In fact, internally Pyrope only tracks the max and min value. When the sbits/ubits is used, it is converted to a max/min range. Pyrope code can set or access the bitwidth attributes for each integer variable.

• max: the maximum number
• min: the minimum number
• sbits: the number of bits to represent the value
• ubits: the number of bits. The variable must be always positive or a compile error.

Internally, Pyrope has 2 sets of max/min. The constrained and the current. The constrained is set during type declaration. The current is computed based on the possible max/min value given the current path/values. The current should never exceed the constrained or a compile error is generated. Similarly, the current should be bound to a given size or a compile error is generated.

The constrained does not need to be specifed. In this case, the hardware will use whatever current value is found.
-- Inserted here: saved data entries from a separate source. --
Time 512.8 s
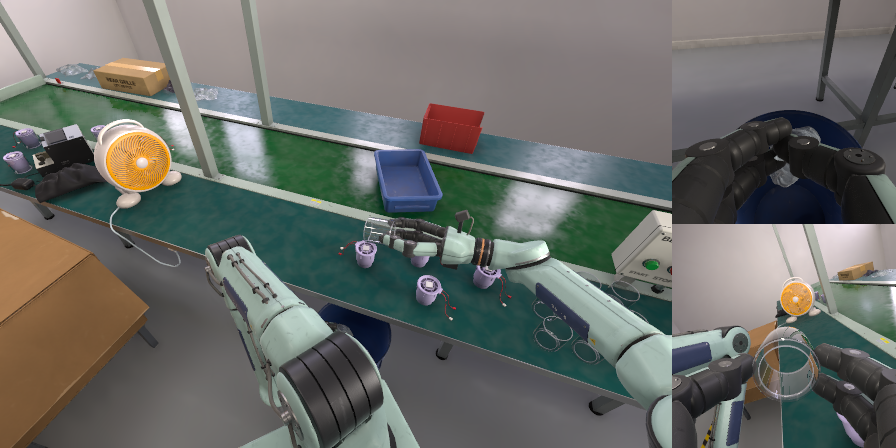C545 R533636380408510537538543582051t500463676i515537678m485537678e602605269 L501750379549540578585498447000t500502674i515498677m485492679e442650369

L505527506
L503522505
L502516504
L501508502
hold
This allows to write code that adjust to the needed number of integer bits.

When the attributes are read, it reads the current. it does not read the constrained.

mut val:u8 = 0   // designer constraints a to be between 0 and 255
cassert val.[sbits] == 0

val = 3          // val has 3 bits (0sb011 all the numbers are signed)

val = 300        // error: '300' overflows the maximum allowed value of 'val'

val = 1          // max=1,min=1 sbits=2, ubits=1
cassert val.[ubits] == 1 and val.[min] == 1 and val.[max] == 1 and val.[sbits] == 2

wrap val = 0x1F0 // Drop bits from 0x1F0 to fit in constrained type
cassert val == 240 == 0xF0

val = u8(0x1F0)    // same
cassert val == 0xF0

Pyrope leverages LiveHD bitwidth pass to compute the maximum and minimum value of each variable. For each operation, the maximum and minimum are computed. For control-flow divergences, the worst possible path is considered.

mut a = 3                  // a: current(max=3,min=3) constrain()
mut c:int:[range=0..=10] = ? // c: current(max=0,min=0) constrain(max=10,min=0)
if b {
  c = a + 1                // c: current(max=4,min=4) constrain(max=10,min=0)
} else {
  c = a                    // c: current(max=3,min=3) constrain(max=10,min=0)
}
                           // c: current(max=4,min=3) constrain(max=10,min=0)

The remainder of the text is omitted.